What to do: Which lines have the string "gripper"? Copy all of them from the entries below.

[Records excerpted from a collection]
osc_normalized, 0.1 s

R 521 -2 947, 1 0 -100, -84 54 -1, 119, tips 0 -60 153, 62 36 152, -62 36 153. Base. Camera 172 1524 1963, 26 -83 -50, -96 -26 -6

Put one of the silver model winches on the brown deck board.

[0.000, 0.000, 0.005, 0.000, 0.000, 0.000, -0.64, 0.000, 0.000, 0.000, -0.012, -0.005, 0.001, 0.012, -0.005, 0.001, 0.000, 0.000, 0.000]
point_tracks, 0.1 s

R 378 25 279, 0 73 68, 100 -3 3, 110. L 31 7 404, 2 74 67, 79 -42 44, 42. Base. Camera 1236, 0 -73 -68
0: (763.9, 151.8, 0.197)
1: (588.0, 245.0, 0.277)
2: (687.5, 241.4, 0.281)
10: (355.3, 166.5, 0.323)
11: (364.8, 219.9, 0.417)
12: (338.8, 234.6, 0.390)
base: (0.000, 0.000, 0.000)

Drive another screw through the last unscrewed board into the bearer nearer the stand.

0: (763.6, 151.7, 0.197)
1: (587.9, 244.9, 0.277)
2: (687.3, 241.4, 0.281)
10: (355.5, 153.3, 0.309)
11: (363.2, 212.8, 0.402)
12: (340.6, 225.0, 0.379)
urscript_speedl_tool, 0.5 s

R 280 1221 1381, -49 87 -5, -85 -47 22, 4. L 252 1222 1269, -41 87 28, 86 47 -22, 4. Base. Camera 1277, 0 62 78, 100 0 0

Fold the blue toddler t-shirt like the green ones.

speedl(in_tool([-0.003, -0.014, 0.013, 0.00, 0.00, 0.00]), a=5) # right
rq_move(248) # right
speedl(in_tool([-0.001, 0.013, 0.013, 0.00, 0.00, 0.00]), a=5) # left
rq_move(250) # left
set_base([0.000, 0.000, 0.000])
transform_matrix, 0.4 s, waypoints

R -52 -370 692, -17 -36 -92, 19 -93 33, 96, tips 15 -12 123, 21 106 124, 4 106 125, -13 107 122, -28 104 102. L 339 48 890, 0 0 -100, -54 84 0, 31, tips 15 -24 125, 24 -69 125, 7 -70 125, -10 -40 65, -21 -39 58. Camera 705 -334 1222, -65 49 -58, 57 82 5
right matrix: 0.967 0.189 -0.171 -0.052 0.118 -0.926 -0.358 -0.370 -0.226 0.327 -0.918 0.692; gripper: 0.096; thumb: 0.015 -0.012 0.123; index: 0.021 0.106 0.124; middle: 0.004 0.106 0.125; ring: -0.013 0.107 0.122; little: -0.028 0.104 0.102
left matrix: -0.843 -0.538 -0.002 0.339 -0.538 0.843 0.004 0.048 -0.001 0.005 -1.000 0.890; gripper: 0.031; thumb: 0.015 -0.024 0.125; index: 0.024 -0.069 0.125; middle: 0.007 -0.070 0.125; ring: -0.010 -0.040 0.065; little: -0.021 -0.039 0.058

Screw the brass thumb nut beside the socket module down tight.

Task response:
right matrix: 0.967 0.189 -0.171 -0.052 0.118 -0.926 -0.358 -0.370 -0.226 0.327 -0.918 0.692; gripper: 0.096; thumb: 0.015 -0.012 0.123; index: 0.021 0.106 0.124; middle: 0.004 0.106 0.125; ring: -0.013 0.107 0.122; little: -0.028 0.104 0.102
left matrix: -0.843 -0.538 -0.002 0.339 -0.538 0.843 0.004 0.048 -0.001 0.005 -1.000 0.890; gripper: 0.031; thumb: 0.015 -0.024 0.125; index: 0.024 -0.069 0.125; middle: 0.007 -0.070 0.125; ring: -0.010 -0.040 0.065; little: -0.021 -0.039 0.058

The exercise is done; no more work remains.